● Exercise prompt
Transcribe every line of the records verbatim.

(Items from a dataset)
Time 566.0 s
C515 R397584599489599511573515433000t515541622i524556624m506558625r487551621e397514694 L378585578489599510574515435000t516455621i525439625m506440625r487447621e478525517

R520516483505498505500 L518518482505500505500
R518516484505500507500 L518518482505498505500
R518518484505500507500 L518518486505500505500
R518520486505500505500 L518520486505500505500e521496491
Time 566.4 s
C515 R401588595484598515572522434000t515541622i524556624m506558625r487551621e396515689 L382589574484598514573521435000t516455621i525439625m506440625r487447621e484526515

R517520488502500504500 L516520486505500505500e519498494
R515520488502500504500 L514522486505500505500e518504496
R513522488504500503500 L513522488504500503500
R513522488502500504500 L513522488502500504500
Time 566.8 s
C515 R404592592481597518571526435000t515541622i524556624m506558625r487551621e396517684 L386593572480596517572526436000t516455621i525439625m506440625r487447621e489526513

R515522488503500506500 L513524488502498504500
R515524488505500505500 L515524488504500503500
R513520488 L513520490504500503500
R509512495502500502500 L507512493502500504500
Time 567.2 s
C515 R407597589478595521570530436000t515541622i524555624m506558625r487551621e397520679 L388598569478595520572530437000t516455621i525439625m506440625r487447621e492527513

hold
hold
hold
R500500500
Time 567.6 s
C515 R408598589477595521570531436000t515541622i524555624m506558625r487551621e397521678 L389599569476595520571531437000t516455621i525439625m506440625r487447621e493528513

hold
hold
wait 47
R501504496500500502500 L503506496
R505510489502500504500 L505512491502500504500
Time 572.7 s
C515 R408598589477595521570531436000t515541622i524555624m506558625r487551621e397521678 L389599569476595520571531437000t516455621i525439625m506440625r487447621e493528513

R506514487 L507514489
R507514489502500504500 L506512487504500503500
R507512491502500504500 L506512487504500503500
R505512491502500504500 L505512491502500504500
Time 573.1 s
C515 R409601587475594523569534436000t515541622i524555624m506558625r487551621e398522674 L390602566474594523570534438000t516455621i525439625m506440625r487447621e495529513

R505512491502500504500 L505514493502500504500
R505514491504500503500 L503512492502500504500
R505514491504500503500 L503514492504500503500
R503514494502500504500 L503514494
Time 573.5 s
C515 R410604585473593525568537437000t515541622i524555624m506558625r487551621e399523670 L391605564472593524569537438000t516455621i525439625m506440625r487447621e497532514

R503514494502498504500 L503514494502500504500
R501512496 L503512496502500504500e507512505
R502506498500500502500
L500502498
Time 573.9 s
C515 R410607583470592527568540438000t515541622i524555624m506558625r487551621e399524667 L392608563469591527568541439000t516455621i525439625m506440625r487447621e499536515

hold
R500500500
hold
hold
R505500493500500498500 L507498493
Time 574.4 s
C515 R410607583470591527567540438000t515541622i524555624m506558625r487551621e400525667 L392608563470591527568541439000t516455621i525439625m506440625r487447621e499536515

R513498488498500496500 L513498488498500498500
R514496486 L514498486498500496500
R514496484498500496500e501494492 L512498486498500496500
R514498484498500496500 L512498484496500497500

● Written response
Time 566.0 s
C515 R397584599489599511573515433000t515541622i524556624m506558625r487551621e397514694 L378585578489599510574515435000t516455621i525439625m506440625r487447621e478525517

R520516483505498505500 L518518482505500505500
R518516484505500507500 L518518482505498505500
R518518484505500507500 L518518486505500505500
R518520486505500505500 L518520486505500505500e521496491
Time 566.4 s
C515 R401588595484598515572522434000t515541622i524556624m506558625r487551621e396515689 L382589574484598514573521435000t516455621i525439625m506440625r487447621e484526515

R517520488502500504500 L516520486505500505500e519498494
R515520488502500504500 L514522486505500505500e518504496
R513522488504500503500 L513522488504500503500
R513522488502500504500 L513522488502500504500
Time 566.8 s
C515 R404592592481597518571526435000t515541622i524556624m506558625r487551621e396517684 L386593572480596517572526436000t516455621i525439625m506440625r487447621e489526513

R515522488503500506500 L513524488502498504500
R515524488505500505500 L515524488504500503500
R513520488 L513520490504500503500
R509512495502500502500 L507512493502500504500
Time 567.2 s
C515 R407597589478595521570530436000t515541622i524555624m506558625r487551621e397520679 L388598569478595520572530437000t516455621i525439625m506440625r487447621e492527513

hold
hold
hold
R500500500
Time 567.6 s
C515 R408598589477595521570531436000t515541622i524555624m506558625r487551621e397521678 L389599569476595520571531437000t516455621i525439625m506440625r487447621e493528513

hold
hold
wait 47
R501504496500500502500 L503506496
R505510489502500504500 L505512491502500504500
Time 572.7 s
C515 R408598589477595521570531436000t515541622i524555624m506558625r487551621e397521678 L389599569476595520571531437000t516455621i525439625m506440625r487447621e493528513

R506514487 L507514489
R507514489502500504500 L506512487504500503500
R507512491502500504500 L506512487504500503500
R505512491502500504500 L505512491502500504500
Time 573.1 s
C515 R409601587475594523569534436000t515541622i524555624m506558625r487551621e398522674 L390602566474594523570534438000t516455621i525439625m506440625r487447621e495529513

R505512491502500504500 L505514493502500504500
R505514491504500503500 L503512492502500504500
R505514491504500503500 L503514492504500503500
R503514494502500504500 L503514494
Time 573.5 s
C515 R410604585473593525568537437000t515541622i524555624m506558625r487551621e399523670 L391605564472593524569537438000t516455621i525439625m506440625r487447621e497532514

R503514494502498504500 L503514494502500504500
R501512496 L503512496502500504500e507512505
R502506498500500502500
L500502498
Time 573.9 s
C515 R410607583470592527568540438000t515541622i524555624m506558625r487551621e399524667 L392608563469591527568541439000t516455621i525439625m506440625r487447621e499536515

hold
R500500500
hold
hold
R505500493500500498500 L507498493
Time 574.4 s
C515 R410607583470591527567540438000t515541622i524555624m506558625r487551621e400525667 L392608563470591527568541439000t516455621i525439625m506440625r487447621e499536515

R513498488498500496500 L513498488498500498500
R514496486 L514498486498500496500
R514496484498500496500e501494492 L512498486498500496500
R514498484498500496500 L512498484496500497500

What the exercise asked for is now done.